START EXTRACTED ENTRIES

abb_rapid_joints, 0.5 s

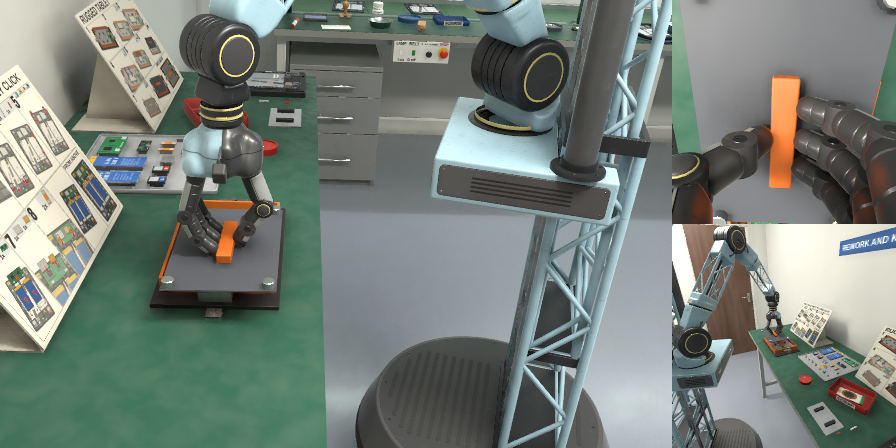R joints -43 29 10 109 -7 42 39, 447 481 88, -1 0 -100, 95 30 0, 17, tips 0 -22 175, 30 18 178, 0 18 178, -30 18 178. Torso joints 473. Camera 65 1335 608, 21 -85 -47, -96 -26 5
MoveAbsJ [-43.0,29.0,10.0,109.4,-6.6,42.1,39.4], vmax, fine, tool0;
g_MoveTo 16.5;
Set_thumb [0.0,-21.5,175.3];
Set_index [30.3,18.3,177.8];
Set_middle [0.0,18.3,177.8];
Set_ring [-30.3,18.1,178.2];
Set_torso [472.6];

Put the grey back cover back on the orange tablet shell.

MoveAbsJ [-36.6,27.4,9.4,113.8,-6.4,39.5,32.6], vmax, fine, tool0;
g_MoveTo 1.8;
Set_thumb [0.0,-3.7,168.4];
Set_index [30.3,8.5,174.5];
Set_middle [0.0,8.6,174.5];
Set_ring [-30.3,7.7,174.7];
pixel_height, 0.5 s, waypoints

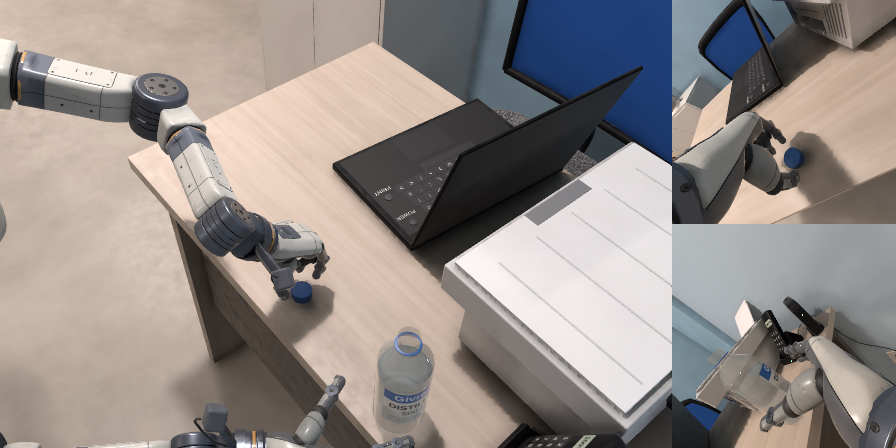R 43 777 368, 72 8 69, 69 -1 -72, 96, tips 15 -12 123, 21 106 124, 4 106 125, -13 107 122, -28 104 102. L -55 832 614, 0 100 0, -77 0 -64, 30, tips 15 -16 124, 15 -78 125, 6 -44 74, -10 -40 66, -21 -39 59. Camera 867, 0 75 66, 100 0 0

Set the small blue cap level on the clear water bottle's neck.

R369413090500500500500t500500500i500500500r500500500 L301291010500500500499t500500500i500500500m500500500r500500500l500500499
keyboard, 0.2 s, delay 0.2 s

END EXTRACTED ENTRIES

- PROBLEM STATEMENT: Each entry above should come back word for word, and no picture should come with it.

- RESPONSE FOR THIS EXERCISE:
abb_rapid_joints, 0.5 s

R joints -43 29 10 109 -7 42 39, 447 481 88, -1 0 -100, 95 30 0, 17, tips 0 -22 175, 30 18 178, 0 18 178, -30 18 178. Torso joints 473. Camera 65 1335 608, 21 -85 -47, -96 -26 5
MoveAbsJ [-43.0,29.0,10.0,109.4,-6.6,42.1,39.4], vmax, fine, tool0;
g_MoveTo 16.5;
Set_thumb [0.0,-21.5,175.3];
Set_index [30.3,18.3,177.8];
Set_middle [0.0,18.3,177.8];
Set_ring [-30.3,18.1,178.2];
Set_torso [472.6];

Put the grey back cover back on the orange tablet shell.

MoveAbsJ [-36.6,27.4,9.4,113.8,-6.4,39.5,32.6], vmax, fine, tool0;
g_MoveTo 1.8;
Set_thumb [0.0,-3.7,168.4];
Set_index [30.3,8.5,174.5];
Set_middle [0.0,8.6,174.5];
Set_ring [-30.3,7.7,174.7];
pixel_height, 0.5 s, waypoints

R 43 777 368, 72 8 69, 69 -1 -72, 96, tips 15 -12 123, 21 106 124, 4 106 125, -13 107 122, -28 104 102. L -55 832 614, 0 100 0, -77 0 -64, 30, tips 15 -16 124, 15 -78 125, 6 -44 74, -10 -40 66, -21 -39 59. Camera 867, 0 75 66, 100 0 0

Set the small blue cap level on the clear water bottle's neck.

R369413090500500500500t500500500i500500500r500500500 L301291010500500500499t500500500i500500500m500500500r500500500l500500499
keyboard, 0.2 s, delay 0.2 s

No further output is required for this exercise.